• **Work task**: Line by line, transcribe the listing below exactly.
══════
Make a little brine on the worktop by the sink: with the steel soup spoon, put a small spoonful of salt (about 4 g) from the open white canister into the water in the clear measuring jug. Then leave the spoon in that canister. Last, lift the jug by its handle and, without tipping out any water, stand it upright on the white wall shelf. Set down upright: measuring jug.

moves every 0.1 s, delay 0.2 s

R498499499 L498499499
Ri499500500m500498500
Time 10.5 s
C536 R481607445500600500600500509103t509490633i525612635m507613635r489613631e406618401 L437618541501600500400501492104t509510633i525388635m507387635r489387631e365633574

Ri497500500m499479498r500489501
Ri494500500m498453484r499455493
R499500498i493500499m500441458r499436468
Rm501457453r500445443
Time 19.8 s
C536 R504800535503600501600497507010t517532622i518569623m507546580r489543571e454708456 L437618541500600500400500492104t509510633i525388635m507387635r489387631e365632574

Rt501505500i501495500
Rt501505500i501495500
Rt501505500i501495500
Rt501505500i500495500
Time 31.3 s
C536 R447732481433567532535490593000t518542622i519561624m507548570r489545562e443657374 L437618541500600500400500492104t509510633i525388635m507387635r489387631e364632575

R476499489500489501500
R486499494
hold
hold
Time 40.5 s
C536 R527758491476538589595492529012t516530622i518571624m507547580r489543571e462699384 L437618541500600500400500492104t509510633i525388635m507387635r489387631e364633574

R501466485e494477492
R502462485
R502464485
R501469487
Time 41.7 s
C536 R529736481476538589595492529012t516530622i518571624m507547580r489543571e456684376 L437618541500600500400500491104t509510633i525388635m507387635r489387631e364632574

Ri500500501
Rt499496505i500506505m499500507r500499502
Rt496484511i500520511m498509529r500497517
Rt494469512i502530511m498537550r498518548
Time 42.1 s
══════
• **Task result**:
Make a little brine on the worktop by the sink: with the steel soup spoon, put a small spoonful of salt (about 4 g) from the open white canister into the water in the clear measuring jug. Then leave the spoon in that canister. Last, lift the jug by its handle and, without tipping out any water, stand it upright on the white wall shelf. Set down upright: measuring jug.

moves every 0.1 s, delay 0.2 s

R498499499 L498499499
Ri499500500m500498500
Time 10.5 s
C536 R481607445500600500600500509103t509490633i525612635m507613635r489613631e406618401 L437618541501600500400501492104t509510633i525388635m507387635r489387631e365633574

Ri497500500m499479498r500489501
Ri494500500m498453484r499455493
R499500498i493500499m500441458r499436468
Rm501457453r500445443
Time 19.8 s
C536 R504800535503600501600497507010t517532622i518569623m507546580r489543571e454708456 L437618541500600500400500492104t509510633i525388635m507387635r489387631e365632574

Rt501505500i501495500
Rt501505500i501495500
Rt501505500i501495500
Rt501505500i500495500
Time 31.3 s
C536 R447732481433567532535490593000t518542622i519561624m507548570r489545562e443657374 L437618541500600500400500492104t509510633i525388635m507387635r489387631e364632575

R476499489500489501500
R486499494
hold
hold
Time 40.5 s
C536 R527758491476538589595492529012t516530622i518571624m507547580r489543571e462699384 L437618541500600500400500492104t509510633i525388635m507387635r489387631e364633574

R501466485e494477492
R502462485
R502464485
R501469487
Time 41.7 s
C536 R529736481476538589595492529012t516530622i518571624m507547580r489543571e456684376 L437618541500600500400500491104t509510633i525388635m507387635r489387631e364632574

Ri500500501
Rt499496505i500506505m499500507r500499502
Rt496484511i500520511m498509529r500497517
Rt494469512i502530511m498537550r498518548
Time 42.1 s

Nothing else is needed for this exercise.